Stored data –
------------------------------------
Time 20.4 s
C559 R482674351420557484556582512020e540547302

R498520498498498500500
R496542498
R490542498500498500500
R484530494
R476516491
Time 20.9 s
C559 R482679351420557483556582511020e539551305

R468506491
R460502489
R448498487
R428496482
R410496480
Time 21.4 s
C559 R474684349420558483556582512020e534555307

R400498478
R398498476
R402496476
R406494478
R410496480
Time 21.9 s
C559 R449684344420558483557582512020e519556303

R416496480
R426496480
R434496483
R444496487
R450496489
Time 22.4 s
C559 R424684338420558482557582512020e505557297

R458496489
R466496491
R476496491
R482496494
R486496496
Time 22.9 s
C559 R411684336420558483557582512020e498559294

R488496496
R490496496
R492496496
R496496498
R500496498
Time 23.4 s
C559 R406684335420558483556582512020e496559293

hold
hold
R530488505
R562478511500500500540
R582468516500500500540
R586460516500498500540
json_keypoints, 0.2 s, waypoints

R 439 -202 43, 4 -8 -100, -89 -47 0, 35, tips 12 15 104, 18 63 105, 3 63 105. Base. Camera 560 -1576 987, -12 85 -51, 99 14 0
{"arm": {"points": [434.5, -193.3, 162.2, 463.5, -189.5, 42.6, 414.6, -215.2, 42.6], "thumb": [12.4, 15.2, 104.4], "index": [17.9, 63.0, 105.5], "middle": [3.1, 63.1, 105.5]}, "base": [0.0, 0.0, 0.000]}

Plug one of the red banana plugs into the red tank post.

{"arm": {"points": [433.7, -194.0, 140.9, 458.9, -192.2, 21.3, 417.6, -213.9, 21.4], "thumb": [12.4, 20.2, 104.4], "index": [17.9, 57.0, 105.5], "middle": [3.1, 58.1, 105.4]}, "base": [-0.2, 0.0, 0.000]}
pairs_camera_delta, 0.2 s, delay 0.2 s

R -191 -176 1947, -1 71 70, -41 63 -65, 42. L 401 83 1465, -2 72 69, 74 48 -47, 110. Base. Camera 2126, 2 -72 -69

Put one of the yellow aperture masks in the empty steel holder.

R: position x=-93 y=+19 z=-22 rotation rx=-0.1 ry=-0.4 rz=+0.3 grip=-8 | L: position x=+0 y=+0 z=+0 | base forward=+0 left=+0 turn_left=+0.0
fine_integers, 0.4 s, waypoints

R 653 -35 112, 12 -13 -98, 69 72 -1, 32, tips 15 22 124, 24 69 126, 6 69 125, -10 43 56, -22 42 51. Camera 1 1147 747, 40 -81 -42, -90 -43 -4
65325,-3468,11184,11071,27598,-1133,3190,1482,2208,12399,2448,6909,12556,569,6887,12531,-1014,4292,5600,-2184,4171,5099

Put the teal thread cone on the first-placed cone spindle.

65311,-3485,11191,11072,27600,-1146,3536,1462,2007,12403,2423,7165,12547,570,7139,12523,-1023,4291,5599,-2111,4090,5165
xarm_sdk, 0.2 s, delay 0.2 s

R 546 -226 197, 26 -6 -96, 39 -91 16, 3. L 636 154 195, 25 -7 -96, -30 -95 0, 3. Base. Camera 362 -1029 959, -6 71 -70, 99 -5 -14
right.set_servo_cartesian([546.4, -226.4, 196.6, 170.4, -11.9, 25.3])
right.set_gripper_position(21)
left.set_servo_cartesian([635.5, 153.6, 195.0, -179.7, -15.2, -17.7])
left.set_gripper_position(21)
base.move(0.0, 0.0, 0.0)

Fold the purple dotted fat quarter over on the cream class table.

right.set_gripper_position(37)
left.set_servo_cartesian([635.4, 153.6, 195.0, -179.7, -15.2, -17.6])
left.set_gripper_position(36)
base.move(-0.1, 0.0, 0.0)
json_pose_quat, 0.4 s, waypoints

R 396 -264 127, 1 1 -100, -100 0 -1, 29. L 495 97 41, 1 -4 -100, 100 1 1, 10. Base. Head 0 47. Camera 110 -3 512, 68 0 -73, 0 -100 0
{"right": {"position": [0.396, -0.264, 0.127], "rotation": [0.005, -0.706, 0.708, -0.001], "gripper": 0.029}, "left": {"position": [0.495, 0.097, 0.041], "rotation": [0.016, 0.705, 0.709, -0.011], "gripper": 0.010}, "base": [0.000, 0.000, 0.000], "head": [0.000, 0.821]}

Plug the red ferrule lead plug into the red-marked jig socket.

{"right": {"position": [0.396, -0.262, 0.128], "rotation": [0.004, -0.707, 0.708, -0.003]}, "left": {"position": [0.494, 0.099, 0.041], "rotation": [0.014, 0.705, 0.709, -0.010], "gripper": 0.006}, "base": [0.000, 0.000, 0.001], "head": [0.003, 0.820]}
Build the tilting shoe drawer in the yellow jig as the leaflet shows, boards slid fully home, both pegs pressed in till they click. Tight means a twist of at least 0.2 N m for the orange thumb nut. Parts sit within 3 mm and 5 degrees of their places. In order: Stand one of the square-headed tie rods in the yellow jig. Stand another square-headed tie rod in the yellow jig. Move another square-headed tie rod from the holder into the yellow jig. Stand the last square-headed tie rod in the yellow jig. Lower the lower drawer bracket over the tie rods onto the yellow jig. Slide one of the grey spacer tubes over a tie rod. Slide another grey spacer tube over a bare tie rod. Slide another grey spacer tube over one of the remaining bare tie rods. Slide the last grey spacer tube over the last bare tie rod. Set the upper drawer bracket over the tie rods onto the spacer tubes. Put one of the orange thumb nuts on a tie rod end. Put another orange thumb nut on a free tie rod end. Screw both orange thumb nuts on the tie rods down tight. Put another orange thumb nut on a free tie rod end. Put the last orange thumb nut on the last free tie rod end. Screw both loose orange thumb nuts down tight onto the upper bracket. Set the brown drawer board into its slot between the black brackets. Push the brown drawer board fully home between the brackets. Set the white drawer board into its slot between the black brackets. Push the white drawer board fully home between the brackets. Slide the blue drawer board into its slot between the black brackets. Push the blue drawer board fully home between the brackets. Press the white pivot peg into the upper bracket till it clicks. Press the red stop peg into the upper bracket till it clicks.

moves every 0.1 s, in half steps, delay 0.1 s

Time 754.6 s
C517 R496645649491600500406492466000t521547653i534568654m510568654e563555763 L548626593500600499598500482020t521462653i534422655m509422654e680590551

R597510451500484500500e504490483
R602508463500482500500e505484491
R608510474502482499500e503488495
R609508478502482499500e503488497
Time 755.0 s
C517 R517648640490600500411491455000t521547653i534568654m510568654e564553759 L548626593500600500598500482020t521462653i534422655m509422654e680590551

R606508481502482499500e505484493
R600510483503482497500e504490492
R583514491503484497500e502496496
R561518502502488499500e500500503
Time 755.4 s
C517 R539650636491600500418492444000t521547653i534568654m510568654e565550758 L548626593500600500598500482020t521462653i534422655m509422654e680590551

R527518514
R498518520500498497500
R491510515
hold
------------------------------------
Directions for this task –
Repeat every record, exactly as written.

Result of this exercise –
Time 20.4 s
C559 R482674351420557484556582512020e540547302

R498520498498498500500
R496542498
R490542498500498500500
R484530494
R476516491
Time 20.9 s
C559 R482679351420557483556582511020e539551305

R468506491
R460502489
R448498487
R428496482
R410496480
Time 21.4 s
C559 R474684349420558483556582512020e534555307

R400498478
R398498476
R402496476
R406494478
R410496480
Time 21.9 s
C559 R449684344420558483557582512020e519556303

R416496480
R426496480
R434496483
R444496487
R450496489
Time 22.4 s
C559 R424684338420558482557582512020e505557297

R458496489
R466496491
R476496491
R482496494
R486496496
Time 22.9 s
C559 R411684336420558483557582512020e498559294

R488496496
R490496496
R492496496
R496496498
R500496498
Time 23.4 s
C559 R406684335420558483556582512020e496559293

hold
hold
R530488505
R562478511500500500540
R582468516500500500540
R586460516500498500540
json_keypoints, 0.2 s, waypoints

R 439 -202 43, 4 -8 -100, -89 -47 0, 35, tips 12 15 104, 18 63 105, 3 63 105. Base. Camera 560 -1576 987, -12 85 -51, 99 14 0
{"arm": {"points": [434.5, -193.3, 162.2, 463.5, -189.5, 42.6, 414.6, -215.2, 42.6], "thumb": [12.4, 15.2, 104.4], "index": [17.9, 63.0, 105.5], "middle": [3.1, 63.1, 105.5]}, "base": [0.0, 0.0, 0.000]}

Plug one of the red banana plugs into the red tank post.

{"arm": {"points": [433.7, -194.0, 140.9, 458.9, -192.2, 21.3, 417.6, -213.9, 21.4], "thumb": [12.4, 20.2, 104.4], "index": [17.9, 57.0, 105.5], "middle": [3.1, 58.1, 105.4]}, "base": [-0.2, 0.0, 0.000]}
pairs_camera_delta, 0.2 s, delay 0.2 s

R -191 -176 1947, -1 71 70, -41 63 -65, 42. L 401 83 1465, -2 72 69, 74 48 -47, 110. Base. Camera 2126, 2 -72 -69

Put one of the yellow aperture masks in the empty steel holder.

R: position x=-93 y=+19 z=-22 rotation rx=-0.1 ry=-0.4 rz=+0.3 grip=-8 | L: position x=+0 y=+0 z=+0 | base forward=+0 left=+0 turn_left=+0.0
fine_integers, 0.4 s, waypoints

R 653 -35 112, 12 -13 -98, 69 72 -1, 32, tips 15 22 124, 24 69 126, 6 69 125, -10 43 56, -22 42 51. Camera 1 1147 747, 40 -81 -42, -90 -43 -4
65325,-3468,11184,11071,27598,-1133,3190,1482,2208,12399,2448,6909,12556,569,6887,12531,-1014,4292,5600,-2184,4171,5099

Put the teal thread cone on the first-placed cone spindle.

65311,-3485,11191,11072,27600,-1146,3536,1462,2007,12403,2423,7165,12547,570,7139,12523,-1023,4291,5599,-2111,4090,5165
xarm_sdk, 0.2 s, delay 0.2 s

R 546 -226 197, 26 -6 -96, 39 -91 16, 3. L 636 154 195, 25 -7 -96, -30 -95 0, 3. Base. Camera 362 -1029 959, -6 71 -70, 99 -5 -14
right.set_servo_cartesian([546.4, -226.4, 196.6, 170.4, -11.9, 25.3])
right.set_gripper_position(21)
left.set_servo_cartesian([635.5, 153.6, 195.0, -179.7, -15.2, -17.7])
left.set_gripper_position(21)
base.move(0.0, 0.0, 0.0)

Fold the purple dotted fat quarter over on the cream class table.

right.set_gripper_position(37)
left.set_servo_cartesian([635.4, 153.6, 195.0, -179.7, -15.2, -17.6])
left.set_gripper_position(36)
base.move(-0.1, 0.0, 0.0)
json_pose_quat, 0.4 s, waypoints

R 396 -264 127, 1 1 -100, -100 0 -1, 29. L 495 97 41, 1 -4 -100, 100 1 1, 10. Base. Head 0 47. Camera 110 -3 512, 68 0 -73, 0 -100 0
{"right": {"position": [0.396, -0.264, 0.127], "rotation": [0.005, -0.706, 0.708, -0.001], "gripper": 0.029}, "left": {"position": [0.495, 0.097, 0.041], "rotation": [0.016, 0.705, 0.709, -0.011], "gripper": 0.010}, "base": [0.000, 0.000, 0.000], "head": [0.000, 0.821]}

Plug the red ferrule lead plug into the red-marked jig socket.

{"right": {"position": [0.396, -0.262, 0.128], "rotation": [0.004, -0.707, 0.708, -0.003]}, "left": {"position": [0.494, 0.099, 0.041], "rotation": [0.014, 0.705, 0.709, -0.010], "gripper": 0.006}, "base": [0.000, 0.000, 0.001], "head": [0.003, 0.820]}
Build the tilting shoe drawer in the yellow jig as the leaflet shows, boards slid fully home, both pegs pressed in till they click. Tight means a twist of at least 0.2 N m for the orange thumb nut. Parts sit within 3 mm and 5 degrees of their places. In order: Stand one of the square-headed tie rods in the yellow jig. Stand another square-headed tie rod in the yellow jig. Move another square-headed tie rod from the holder into the yellow jig. Stand the last square-headed tie rod in the yellow jig. Lower the lower drawer bracket over the tie rods onto the yellow jig. Slide one of the grey spacer tubes over a tie rod. Slide another grey spacer tube over a bare tie rod. Slide another grey spacer tube over one of the remaining bare tie rods. Slide the last grey spacer tube over the last bare tie rod. Set the upper drawer bracket over the tie rods onto the spacer tubes. Put one of the orange thumb nuts on a tie rod end. Put another orange thumb nut on a free tie rod end. Screw both orange thumb nuts on the tie rods down tight. Put another orange thumb nut on a free tie rod end. Put the last orange thumb nut on the last free tie rod end. Screw both loose orange thumb nuts down tight onto the upper bracket. Set the brown drawer board into its slot between the black brackets. Push the brown drawer board fully home between the brackets. Set the white drawer board into its slot between the black brackets. Push the white drawer board fully home between the brackets. Slide the blue drawer board into its slot between the black brackets. Push the blue drawer board fully home between the brackets. Press the white pivot peg into the upper bracket till it clicks. Press the red stop peg into the upper bracket till it clicks.

moves every 0.1 s, in half steps, delay 0.1 s

Time 754.6 s
C517 R496645649491600500406492466000t521547653i534568654m510568654e563555763 L548626593500600499598500482020t521462653i534422655m509422654e680590551

R597510451500484500500e504490483
R602508463500482500500e505484491
R608510474502482499500e503488495
R609508478502482499500e503488497
Time 755.0 s
C517 R517648640490600500411491455000t521547653i534568654m510568654e564553759 L548626593500600500598500482020t521462653i534422655m509422654e680590551

R606508481502482499500e505484493
R600510483503482497500e504490492
R583514491503484497500e502496496
R561518502502488499500e500500503
Time 755.4 s
C517 R539650636491600500418492444000t521547653i534568654m510568654e565550758 L548626593500600500598500482020t521462653i534422655m509422654e680590551

R527518514
R498518520500498497500
R491510515
hold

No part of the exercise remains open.